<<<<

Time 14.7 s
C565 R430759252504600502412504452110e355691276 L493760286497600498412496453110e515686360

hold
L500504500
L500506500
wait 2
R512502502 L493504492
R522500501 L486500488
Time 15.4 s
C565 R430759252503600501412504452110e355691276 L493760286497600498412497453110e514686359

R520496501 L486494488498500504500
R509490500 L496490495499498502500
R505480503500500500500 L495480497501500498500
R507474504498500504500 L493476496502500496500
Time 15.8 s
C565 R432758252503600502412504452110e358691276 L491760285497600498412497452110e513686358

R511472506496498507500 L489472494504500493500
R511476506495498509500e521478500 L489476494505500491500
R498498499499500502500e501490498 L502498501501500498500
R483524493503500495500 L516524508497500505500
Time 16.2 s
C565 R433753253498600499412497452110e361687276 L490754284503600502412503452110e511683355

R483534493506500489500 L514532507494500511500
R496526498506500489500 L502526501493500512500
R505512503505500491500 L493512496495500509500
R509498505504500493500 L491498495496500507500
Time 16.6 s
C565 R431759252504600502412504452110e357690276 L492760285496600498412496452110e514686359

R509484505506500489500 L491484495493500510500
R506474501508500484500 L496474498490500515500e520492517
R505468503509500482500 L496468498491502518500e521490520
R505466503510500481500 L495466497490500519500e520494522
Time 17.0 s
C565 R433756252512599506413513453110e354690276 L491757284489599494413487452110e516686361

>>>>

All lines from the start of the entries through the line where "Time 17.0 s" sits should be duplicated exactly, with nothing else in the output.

Time 14.7 s
C565 R430759252504600502412504452110e355691276 L493760286497600498412496453110e515686360

hold
L500504500
L500506500
wait 2
R512502502 L493504492
R522500501 L486500488
Time 15.4 s
C565 R430759252503600501412504452110e355691276 L493760286497600498412497453110e514686359

R520496501 L486494488498500504500
R509490500 L496490495499498502500
R505480503500500500500 L495480497501500498500
R507474504498500504500 L493476496502500496500
Time 15.8 s
C565 R432758252503600502412504452110e358691276 L491760285497600498412497452110e513686358

R511472506496498507500 L489472494504500493500
R511476506495498509500e521478500 L489476494505500491500
R498498499499500502500e501490498 L502498501501500498500
R483524493503500495500 L516524508497500505500
Time 16.2 s
C565 R433753253498600499412497452110e361687276 L490754284503600502412503452110e511683355

R483534493506500489500 L514532507494500511500
R496526498506500489500 L502526501493500512500
R505512503505500491500 L493512496495500509500
R509498505504500493500 L491498495496500507500
Time 16.6 s
C565 R431759252504600502412504452110e357690276 L492760285496600498412496452110e514686359

R509484505506500489500 L491484495493500510500
R506474501508500484500 L496474498490500515500e520492517
R505468503509500482500 L496468498491502518500e521490520
R505466503510500481500 L495466497490500519500e520494522
Time 17.0 s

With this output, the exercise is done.